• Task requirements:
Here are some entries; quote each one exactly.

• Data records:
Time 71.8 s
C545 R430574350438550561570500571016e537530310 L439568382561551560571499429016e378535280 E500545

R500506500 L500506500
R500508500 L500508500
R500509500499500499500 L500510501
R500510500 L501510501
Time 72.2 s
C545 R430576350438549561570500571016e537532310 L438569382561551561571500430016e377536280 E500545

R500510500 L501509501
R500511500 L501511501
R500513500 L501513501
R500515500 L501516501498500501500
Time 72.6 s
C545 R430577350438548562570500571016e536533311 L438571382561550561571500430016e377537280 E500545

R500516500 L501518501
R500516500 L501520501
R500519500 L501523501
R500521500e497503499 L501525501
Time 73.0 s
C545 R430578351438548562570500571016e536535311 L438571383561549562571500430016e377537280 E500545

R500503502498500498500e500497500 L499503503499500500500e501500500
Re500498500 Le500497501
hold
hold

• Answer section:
Time 71.8 s
C545 R430574350438550561570500571016e537530310 L439568382561551560571499429016e378535280 E500545

R500506500 L500506500
R500508500 L500508500
R500509500499500499500 L500510501
R500510500 L501510501
Time 72.2 s
C545 R430576350438549561570500571016e537532310 L438569382561551561571500430016e377536280 E500545

R500510500 L501509501
R500511500 L501511501
R500513500 L501513501
R500515500 L501516501498500501500
Time 72.6 s
C545 R430577350438548562570500571016e536533311 L438571382561550561571500430016e377537280 E500545

R500516500 L501518501
R500516500 L501520501
R500519500 L501523501
R500521500e497503499 L501525501
Time 73.0 s
C545 R430578351438548562570500571016e536535311 L438571383561549562571500430016e377537280 E500545

R500503502498500498500e500497500 L499503503499500500500e501500500
Re500498500 Le500497501
hold
hold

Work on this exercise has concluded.